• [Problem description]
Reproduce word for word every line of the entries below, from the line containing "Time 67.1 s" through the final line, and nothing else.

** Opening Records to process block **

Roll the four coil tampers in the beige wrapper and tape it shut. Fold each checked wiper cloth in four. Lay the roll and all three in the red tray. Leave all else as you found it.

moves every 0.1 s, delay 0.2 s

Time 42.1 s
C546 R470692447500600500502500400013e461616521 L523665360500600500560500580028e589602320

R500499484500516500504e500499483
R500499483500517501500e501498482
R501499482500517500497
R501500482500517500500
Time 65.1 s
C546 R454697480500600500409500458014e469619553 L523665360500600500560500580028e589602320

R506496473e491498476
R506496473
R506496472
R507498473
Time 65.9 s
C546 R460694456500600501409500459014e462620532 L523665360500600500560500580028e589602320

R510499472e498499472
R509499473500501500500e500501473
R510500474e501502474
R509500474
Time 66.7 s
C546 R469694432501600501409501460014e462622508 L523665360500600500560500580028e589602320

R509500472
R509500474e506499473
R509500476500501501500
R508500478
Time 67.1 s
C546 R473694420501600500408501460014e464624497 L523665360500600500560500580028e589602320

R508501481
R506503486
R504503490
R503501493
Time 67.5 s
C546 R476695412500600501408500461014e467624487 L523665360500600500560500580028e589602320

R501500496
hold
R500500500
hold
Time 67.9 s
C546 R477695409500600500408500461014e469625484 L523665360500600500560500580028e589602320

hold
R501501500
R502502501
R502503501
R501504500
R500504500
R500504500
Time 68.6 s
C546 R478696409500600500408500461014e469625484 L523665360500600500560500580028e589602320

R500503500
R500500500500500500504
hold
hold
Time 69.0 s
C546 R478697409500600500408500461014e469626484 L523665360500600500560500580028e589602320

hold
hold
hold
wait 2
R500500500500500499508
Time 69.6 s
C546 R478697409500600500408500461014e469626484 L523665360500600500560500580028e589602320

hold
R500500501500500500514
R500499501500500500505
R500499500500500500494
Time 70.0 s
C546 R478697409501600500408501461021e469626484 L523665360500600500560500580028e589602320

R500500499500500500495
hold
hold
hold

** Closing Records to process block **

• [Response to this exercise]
Time 67.1 s
C546 R473694420501600500408501460014e464624497 L523665360500600500560500580028e589602320

R508501481
R506503486
R504503490
R503501493
Time 67.5 s
C546 R476695412500600501408500461014e467624487 L523665360500600500560500580028e589602320

R501500496
hold
R500500500
hold
Time 67.9 s
C546 R477695409500600500408500461014e469625484 L523665360500600500560500580028e589602320

hold
R501501500
R502502501
R502503501
R501504500
R500504500
R500504500
Time 68.6 s
C546 R478696409500600500408500461014e469625484 L523665360500600500560500580028e589602320

R500503500
R500500500500500500504
hold
hold
Time 69.0 s
C546 R478697409500600500408500461014e469626484 L523665360500600500560500580028e589602320

hold
hold
hold
wait 2
R500500500500500499508
Time 69.6 s
C546 R478697409500600500408500461014e469626484 L523665360500600500560500580028e589602320

hold
R500500501500500500514
R500499501500500500505
R500499500500500500494
Time 70.0 s
C546 R478697409501600500408501461021e469626484 L523665360500600500560500580028e589602320

R500500499500500500495
hold
hold
hold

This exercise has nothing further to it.